Nous nous reposons de nos ébats nautiques dans le port de Burgstaaken. Mais le temps se détériore, notre place en bout de ponton et bout de port est exposée, et nous avons 8 défenses sorties. Grâce à l'antenne BadBoy nous avons le choix entre un internet payant 2 euros par heure et un gratuit (!?) qui me permet de me mettre à jour dans mon blog. Mais ce n'est pas une sieste permanente:
Hier, visite de notre ami Bernt sur son beau Tabaluga.
Ce matin dimanche visite du maitre voilier Franzmann qui va nous fabriquer notre tente de cockpit, puis visite du port qui est en fête: j'en profite pour monter visiter un gros bateau de sauvetage de plus de 20m, super-équipé. En revenant au bateau, rencontre des Suisses du Boreal 47 que nous avions rencontré deux fois. Ils ont des soucis moteur et vont être sortis de l'eau pour vérification. Du coup, nous prenons rendez-vous pour un apéro ensemble. Ce bateau fourmille d'idées géniales, mais il était hors budget pour nous. D'ailleurs les Suisses sont 4 copropriétaires.

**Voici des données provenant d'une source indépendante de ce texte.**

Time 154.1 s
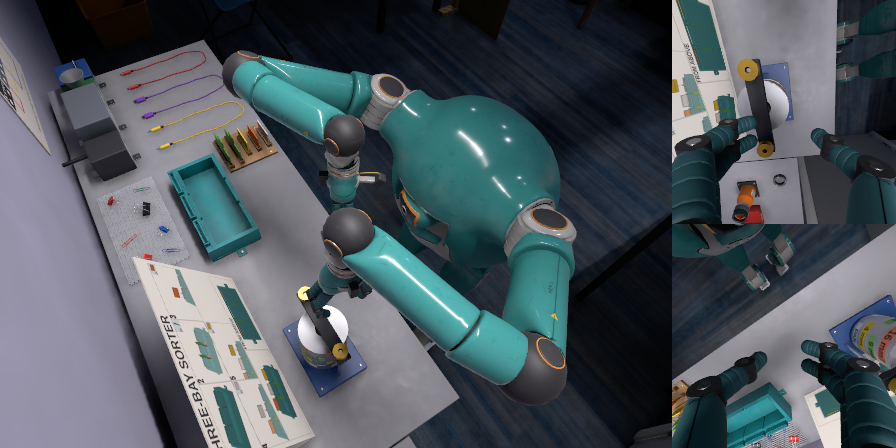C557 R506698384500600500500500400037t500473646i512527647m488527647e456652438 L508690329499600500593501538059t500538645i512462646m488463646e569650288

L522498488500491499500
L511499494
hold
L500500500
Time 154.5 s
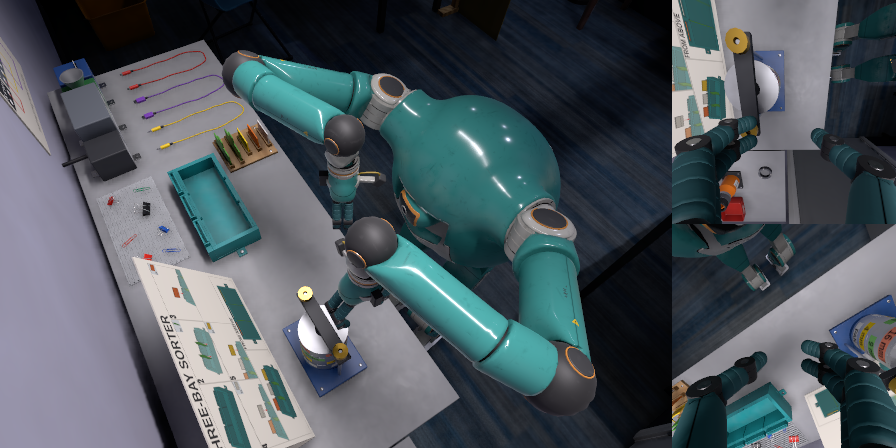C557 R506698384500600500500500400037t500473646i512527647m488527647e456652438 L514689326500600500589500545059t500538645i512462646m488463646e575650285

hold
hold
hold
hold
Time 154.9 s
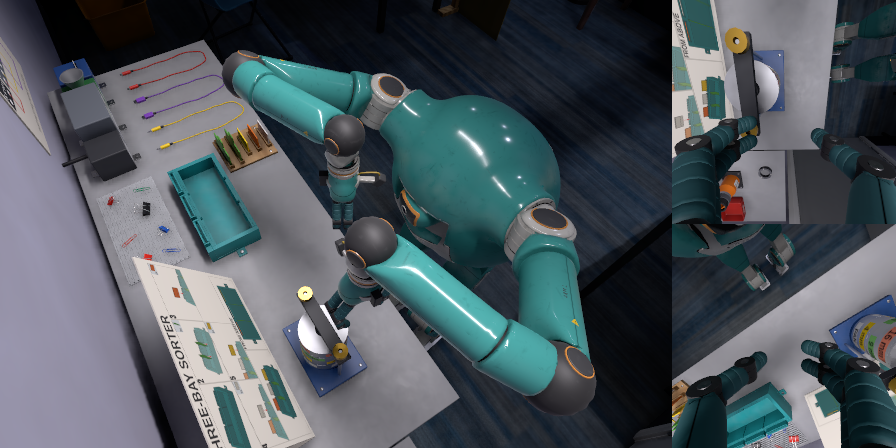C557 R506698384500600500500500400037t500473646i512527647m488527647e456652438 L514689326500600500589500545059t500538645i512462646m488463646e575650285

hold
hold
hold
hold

Ce soir arrivée sur notre ponton d'un très gros voilier Bavaria loué, avec une manœuvre limite sur moi, qui m'a obligé à être un peu dirigiste pour sauver mon étrave et mon ancre. Cela dit, je suis plus solide que lui.
Pour répondre à la question d'une charmante lectrice ;-) , le pourquoi de notre descente si rapide après des sauts de Puce de 30 milles: il faut comprendre que nous sommes un peu pressés par le temps. Nous voulions cette tente 'kuchenbude' dans la langue de Goethe, le voilier de Heiligenhafen a très bonne réputation, il lui faut au moins 15 jours, et nous voulons pouvoir remonter à Stockholm vers la mi-octobre pour préparer et assurer notre place au Wasa Hamnen... 460 milles de plus. Sur cette route il y a Christianso et Visby, deux perles de la Baltique, et aussi les dépressions automnales.